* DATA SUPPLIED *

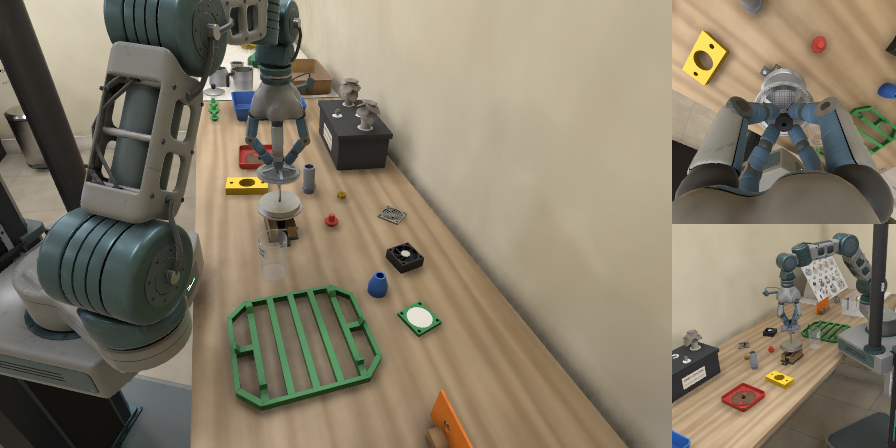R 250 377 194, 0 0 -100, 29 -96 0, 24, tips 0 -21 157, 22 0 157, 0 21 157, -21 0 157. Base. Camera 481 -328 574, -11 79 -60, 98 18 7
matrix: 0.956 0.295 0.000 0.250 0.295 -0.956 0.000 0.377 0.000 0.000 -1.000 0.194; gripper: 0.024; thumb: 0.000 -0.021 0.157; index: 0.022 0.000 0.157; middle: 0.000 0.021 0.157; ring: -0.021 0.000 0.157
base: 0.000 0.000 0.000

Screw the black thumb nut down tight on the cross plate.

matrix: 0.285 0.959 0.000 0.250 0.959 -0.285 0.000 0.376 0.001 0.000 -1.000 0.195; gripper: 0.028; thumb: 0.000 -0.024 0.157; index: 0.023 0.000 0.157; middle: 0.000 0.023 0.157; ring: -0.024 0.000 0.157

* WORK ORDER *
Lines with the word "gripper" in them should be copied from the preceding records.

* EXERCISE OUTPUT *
matrix: 0.956 0.295 0.000 0.250 0.295 -0.956 0.000 0.377 0.000 0.000 -1.000 0.194; gripper: 0.024; thumb: 0.000 -0.021 0.157; index: 0.022 0.000 0.157; middle: 0.000 0.021 0.157; ring: -0.021 0.000 0.157
matrix: 0.285 0.959 0.000 0.250 0.959 -0.285 0.000 0.376 0.001 0.000 -1.000 0.195; gripper: 0.028; thumb: 0.000 -0.024 0.157; index: 0.023 0.000 0.157; middle: 0.000 0.023 0.157; ring: -0.024 0.000 0.157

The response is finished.